3. Centralize routing. If a central planner controls all drivers (as Waze and Google Maps increasingly do), they can route traffic optimally. But this requires trust, compliance, and giving up individual agency—something humans are famously reluctant to do. And there's an irony here: if Waze routes everyone optimally and you know the routes are optimal, you have no incentive to deviate, which means selfish behavior and central planning converge. But if the algorithm makes even small errors, selfish deviators can unravel the whole scheme.

There's a fourth approach that Braess himself might have appreciated: understand the math before you build. Run the model. Simulate the equilibrium. Check whether your shiny new road is a Braess edge before you pour the concrete. This is what modern transportation engineers increasingly do, using software that computes Wardrop equilibria—the continuous version of Nash equilibrium for traffic networks—to predict the effects of network changes.

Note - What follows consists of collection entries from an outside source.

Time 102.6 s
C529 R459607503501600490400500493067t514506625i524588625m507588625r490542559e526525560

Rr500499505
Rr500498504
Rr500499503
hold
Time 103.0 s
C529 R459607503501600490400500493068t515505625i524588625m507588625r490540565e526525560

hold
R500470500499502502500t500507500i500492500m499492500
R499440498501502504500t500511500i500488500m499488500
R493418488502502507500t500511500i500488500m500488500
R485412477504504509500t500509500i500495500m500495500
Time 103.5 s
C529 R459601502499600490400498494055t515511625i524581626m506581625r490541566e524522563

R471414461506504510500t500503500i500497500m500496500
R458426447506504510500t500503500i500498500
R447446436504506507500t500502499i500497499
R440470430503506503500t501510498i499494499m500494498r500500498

Ellenberg's great theme in How Not to Be Wrong is that mathematics forces us to confront uncomfortable truths about how the world works. Braess's paradox is one of the most uncomfortable: the world is not always improved by giving people more options. Sometimes the generous, obvious, well-intentioned intervention—a new road, a new link, a new shortcut—makes everything worse. And the reason it makes everything worse is precisely because each individual is acting rationally.

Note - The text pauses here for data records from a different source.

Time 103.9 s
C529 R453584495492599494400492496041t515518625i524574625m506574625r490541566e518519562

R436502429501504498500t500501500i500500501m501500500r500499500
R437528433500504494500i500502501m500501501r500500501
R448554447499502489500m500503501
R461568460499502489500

The math doesn't tell you to stop building roads. It tells you to think about the system, not just the parts. It tells you that networks have emergent behaviors that resist common sense. And it tells you that the gap between individual rationality and collective welfare is not a bug in human nature—it's a theorem.

Notes & References

  1. Braess, D., Nagurney, A., & Wakolbinger, T. (2005). "On a paradox of traffic planning." Transportation Science, 39(4), 446–450. Translation of Braess's 1968 paper with modern commentary on Stuttgart.
  2. Lee, S., & Sohn, K. (2011). "Cheonggyecheon restoration project and its impacts on transportation." KSCE Journal of Civil Engineering, 15(6), 1025–1033. Seoul's highway demolition resulted in improved traffic flow in the surrounding network.
  3. Braess, D. (1968). "Über ein Paradoxon aus der Verkehrsplanung." Unternehmensforschung, 12, 258–268. The original paper proving that adding capacity to a network can increase total latency under selfish routing.
  4. This example uses Braess's original parameters, scaled for clarity. The key structural requirement is a network with both congestion-sensitive and congestion-insensitive edges, plus a shortcut connecting them.
  5. Koutsoupias, E., & Papadimitriou, C. (1999). "Worst-case equilibria." Proceedings of the 16th Annual Symposium on Theoretical Aspects of Computer Science, 404–413. The paper that formally defined the Price of Anarchy.
  6. Roughgarden, T., & Tardos, É. (2002). "How bad is selfish routing?" Journal of the ACM, 49(2), 236–259. Proved the 4/3 bound on the Price of Anarchy for linear latency functions.
  7. Roughgarden, T. (2005). Selfish Routing and the Price of Anarchy. MIT Press. The definitive treatment of Braess-type phenomena in computer networks.
  8. Witthaut, D., & Timme, M. (2012). "Braess's paradox in oscillator networks, desynchronization and power outage." New Journal of Physics, 14, 083036.
  9. Pala, M. G., et al. (2012). "Transport inefficiency in branched-out mesoscopic networks: An analog of the Braess paradox." Physical Review Letters, 108, 076802. Physical demonstration of Braess's paradox in spring-string networks.
  10. Skinner, B. (2010). "The price of anarchy in basketball." Journal of Quantitative Analysis in Sports, 6(1). Shows that removing a team's best player can improve performance via redistributed shot selection.